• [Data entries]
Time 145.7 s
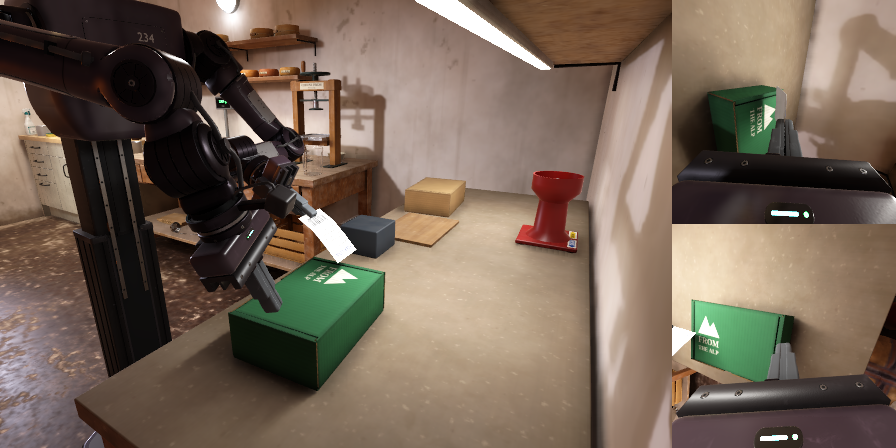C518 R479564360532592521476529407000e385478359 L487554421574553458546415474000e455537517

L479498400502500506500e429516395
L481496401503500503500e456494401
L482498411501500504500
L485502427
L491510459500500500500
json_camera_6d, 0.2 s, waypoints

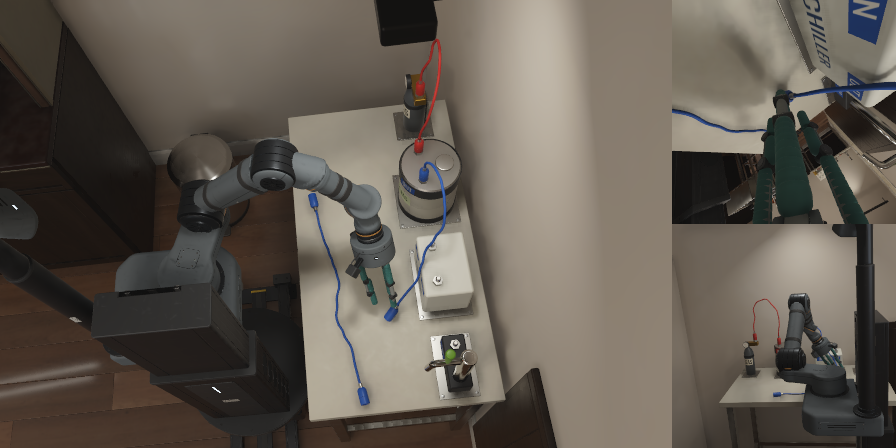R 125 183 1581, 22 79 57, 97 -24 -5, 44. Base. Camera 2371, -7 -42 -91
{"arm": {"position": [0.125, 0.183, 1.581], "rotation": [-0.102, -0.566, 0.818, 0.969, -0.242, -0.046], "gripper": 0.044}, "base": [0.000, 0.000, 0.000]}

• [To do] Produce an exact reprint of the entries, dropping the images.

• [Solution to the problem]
Time 145.7 s
C518 R479564360532592521476529407000e385478359 L487554421574553458546415474000e455537517

L479498400502500506500e429516395
L481496401503500503500e456494401
L482498411501500504500
L485502427
L491510459500500500500
json_camera_6d, 0.2 s, waypoints

R 125 183 1581, 22 79 57, 97 -24 -5, 44. Base. Camera 2371, -7 -42 -91
{"arm": {"position": [0.125, 0.183, 1.581], "rotation": [-0.102, -0.566, 0.818, 0.969, -0.242, -0.046], "gripper": 0.044}, "base": [0.000, 0.000, 0.000]}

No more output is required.